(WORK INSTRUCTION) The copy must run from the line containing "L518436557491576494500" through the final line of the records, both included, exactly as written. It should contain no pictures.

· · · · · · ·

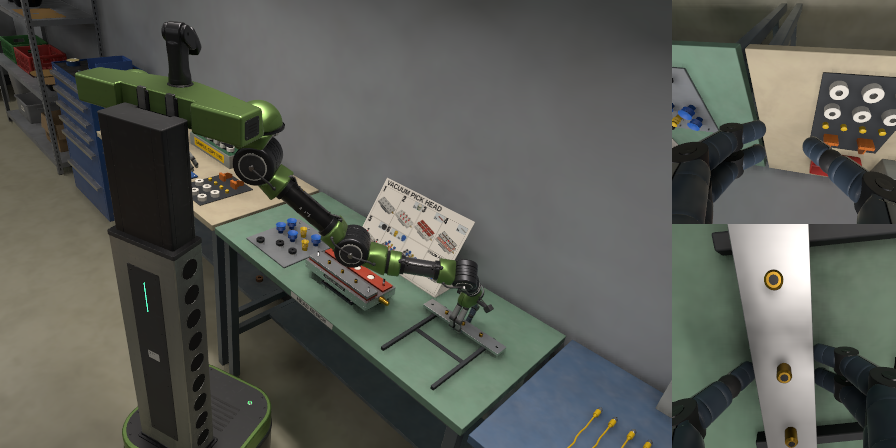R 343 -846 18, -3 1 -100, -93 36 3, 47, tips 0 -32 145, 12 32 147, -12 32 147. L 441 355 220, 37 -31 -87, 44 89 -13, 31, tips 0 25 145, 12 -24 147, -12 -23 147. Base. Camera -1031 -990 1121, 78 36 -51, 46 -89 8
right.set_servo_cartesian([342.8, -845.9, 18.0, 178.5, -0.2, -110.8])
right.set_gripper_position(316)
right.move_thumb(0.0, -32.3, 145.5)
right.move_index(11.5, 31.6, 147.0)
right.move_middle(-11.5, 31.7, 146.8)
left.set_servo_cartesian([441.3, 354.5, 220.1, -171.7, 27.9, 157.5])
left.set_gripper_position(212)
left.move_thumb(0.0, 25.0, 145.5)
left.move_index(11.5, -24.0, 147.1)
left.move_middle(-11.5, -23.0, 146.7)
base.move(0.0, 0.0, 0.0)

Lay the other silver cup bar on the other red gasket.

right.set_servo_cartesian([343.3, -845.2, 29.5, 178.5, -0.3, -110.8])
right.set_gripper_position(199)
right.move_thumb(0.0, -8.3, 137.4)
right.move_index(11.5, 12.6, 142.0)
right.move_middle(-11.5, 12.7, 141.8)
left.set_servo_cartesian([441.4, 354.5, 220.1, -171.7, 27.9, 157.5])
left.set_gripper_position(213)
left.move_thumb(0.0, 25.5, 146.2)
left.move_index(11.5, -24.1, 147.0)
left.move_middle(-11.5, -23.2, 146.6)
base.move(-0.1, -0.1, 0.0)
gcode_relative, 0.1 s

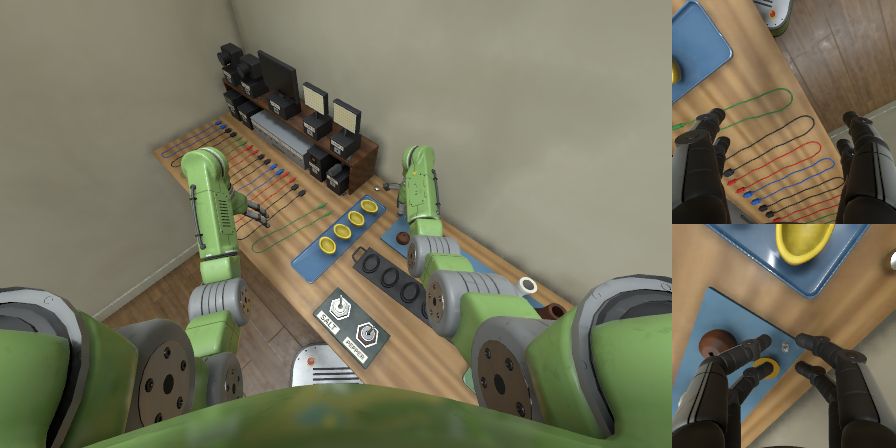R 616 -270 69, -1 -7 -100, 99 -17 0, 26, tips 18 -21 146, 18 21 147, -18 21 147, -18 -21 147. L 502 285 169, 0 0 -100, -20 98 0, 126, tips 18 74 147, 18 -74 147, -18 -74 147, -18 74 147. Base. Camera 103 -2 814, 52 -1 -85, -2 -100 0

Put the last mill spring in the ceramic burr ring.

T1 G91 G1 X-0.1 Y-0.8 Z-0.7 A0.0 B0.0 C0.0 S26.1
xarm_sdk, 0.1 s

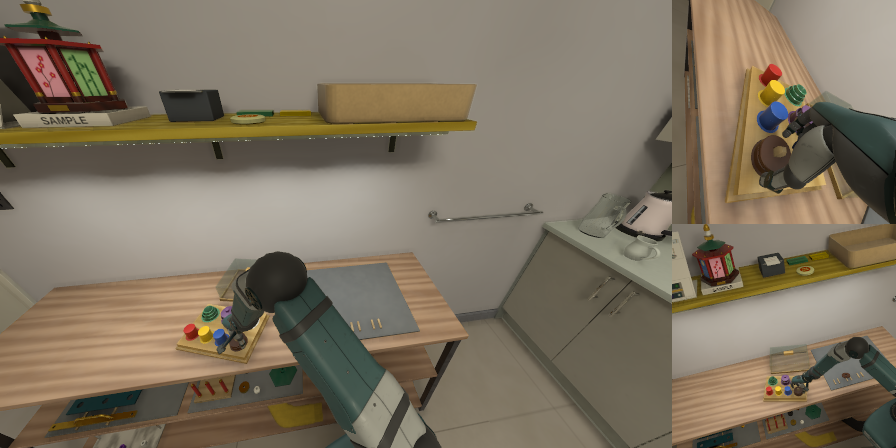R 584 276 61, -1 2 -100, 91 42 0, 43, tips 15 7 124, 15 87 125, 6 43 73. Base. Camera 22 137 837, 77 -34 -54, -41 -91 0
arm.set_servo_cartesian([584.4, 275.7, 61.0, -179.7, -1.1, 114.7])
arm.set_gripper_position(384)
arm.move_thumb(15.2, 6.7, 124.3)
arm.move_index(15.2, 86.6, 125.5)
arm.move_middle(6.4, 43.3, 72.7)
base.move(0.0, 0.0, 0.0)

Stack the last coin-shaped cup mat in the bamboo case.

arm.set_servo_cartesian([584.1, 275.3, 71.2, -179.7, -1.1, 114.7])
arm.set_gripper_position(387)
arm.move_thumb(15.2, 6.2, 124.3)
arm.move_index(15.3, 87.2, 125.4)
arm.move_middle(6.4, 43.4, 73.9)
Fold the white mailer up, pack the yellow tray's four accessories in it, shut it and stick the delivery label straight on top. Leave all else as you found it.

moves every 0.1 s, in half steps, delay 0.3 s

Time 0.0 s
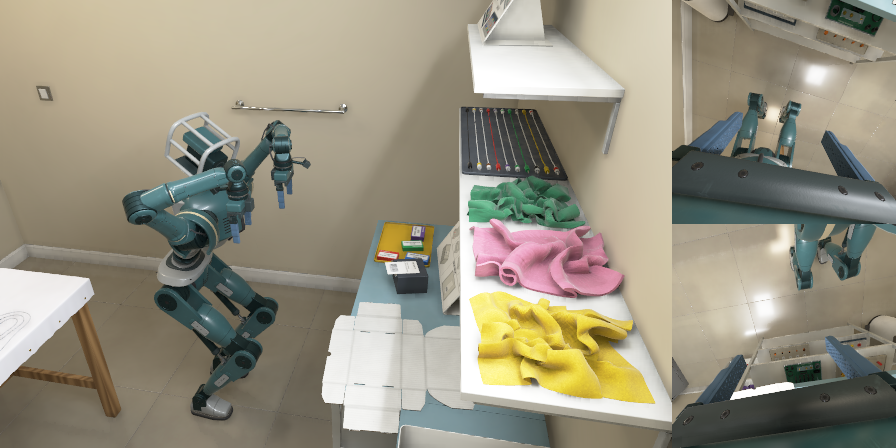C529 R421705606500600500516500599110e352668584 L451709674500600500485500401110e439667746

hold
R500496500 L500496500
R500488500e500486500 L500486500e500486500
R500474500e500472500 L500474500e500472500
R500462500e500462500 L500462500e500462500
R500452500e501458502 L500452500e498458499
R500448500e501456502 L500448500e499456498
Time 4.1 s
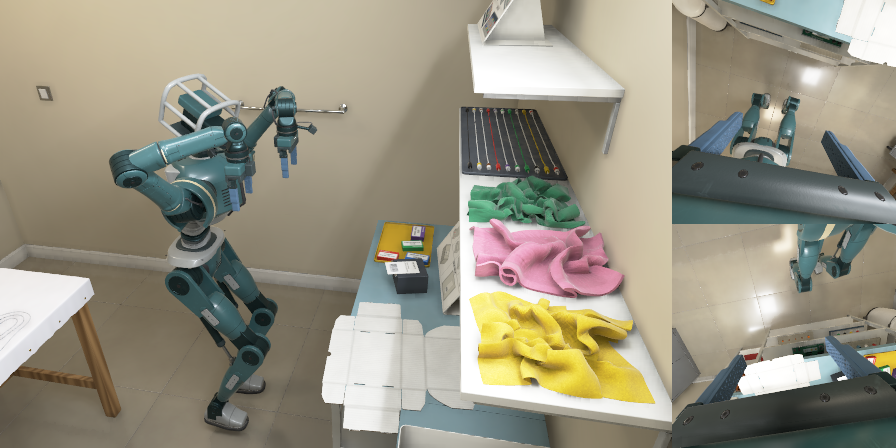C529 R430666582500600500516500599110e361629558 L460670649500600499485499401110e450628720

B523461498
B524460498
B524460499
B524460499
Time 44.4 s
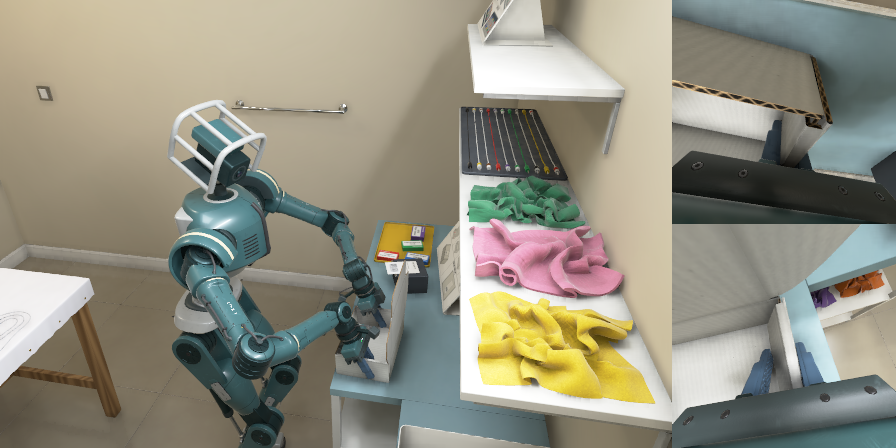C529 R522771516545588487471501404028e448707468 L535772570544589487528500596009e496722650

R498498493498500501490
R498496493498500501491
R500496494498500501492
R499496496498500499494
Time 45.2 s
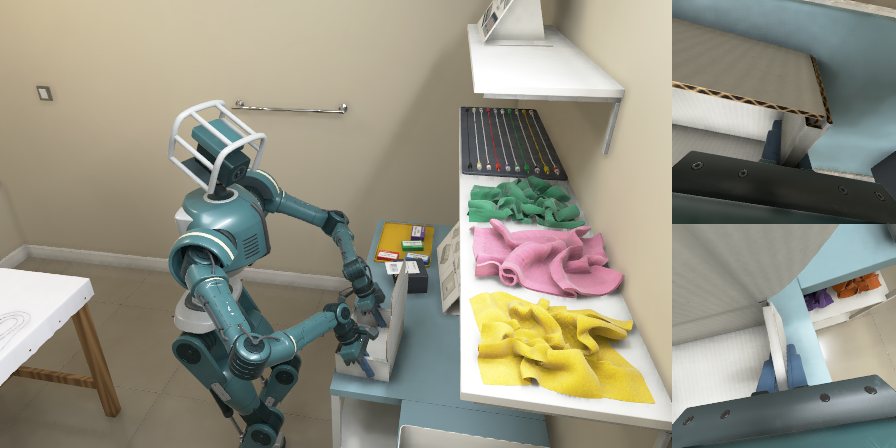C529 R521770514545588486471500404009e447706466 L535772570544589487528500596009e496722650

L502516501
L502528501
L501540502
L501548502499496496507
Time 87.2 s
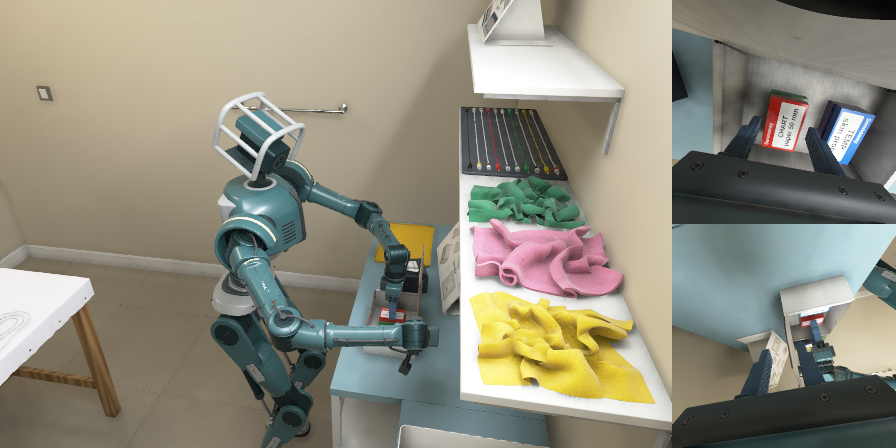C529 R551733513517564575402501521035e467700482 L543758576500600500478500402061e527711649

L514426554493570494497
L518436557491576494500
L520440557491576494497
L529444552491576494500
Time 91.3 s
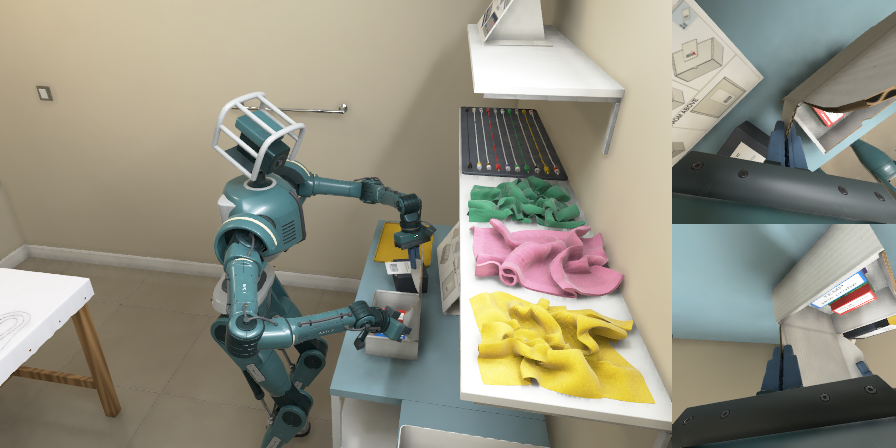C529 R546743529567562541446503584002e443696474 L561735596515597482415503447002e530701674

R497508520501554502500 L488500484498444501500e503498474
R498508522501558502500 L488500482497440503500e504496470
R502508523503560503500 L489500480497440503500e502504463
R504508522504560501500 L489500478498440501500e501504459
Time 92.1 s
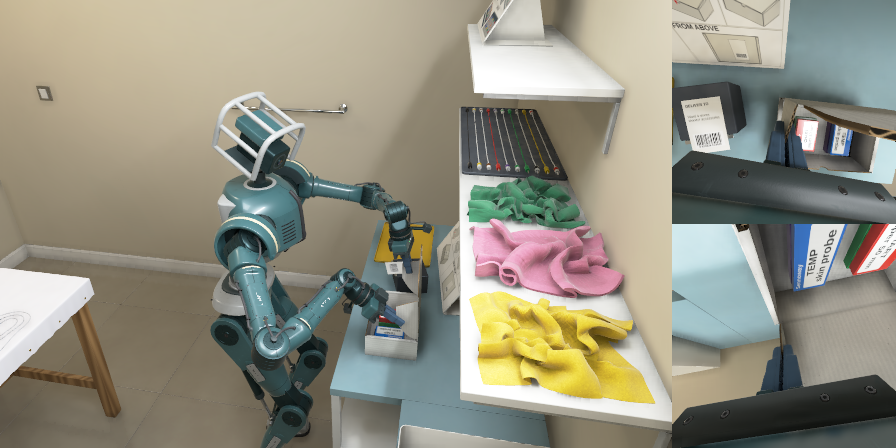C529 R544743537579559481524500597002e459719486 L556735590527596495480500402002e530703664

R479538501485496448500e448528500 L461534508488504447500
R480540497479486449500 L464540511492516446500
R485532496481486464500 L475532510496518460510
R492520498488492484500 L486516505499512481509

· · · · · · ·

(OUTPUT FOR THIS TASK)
L518436557491576494500
L520440557491576494497
L529444552491576494500
Time 91.3 s
C529 R546743529567562541446503584002e443696474 L561735596515597482415503447002e530701674

R497508520501554502500 L488500484498444501500e503498474
R498508522501558502500 L488500482497440503500e504496470
R502508523503560503500 L489500480497440503500e502504463
R504508522504560501500 L489500478498440501500e501504459
Time 92.1 s
C529 R544743537579559481524500597002e459719486 L556735590527596495480500402002e530703664

R479538501485496448500e448528500 L461534508488504447500
R480540497479486449500 L464540511492516446500
R485532496481486464500 L475532510496518460510
R492520498488492484500 L486516505499512481509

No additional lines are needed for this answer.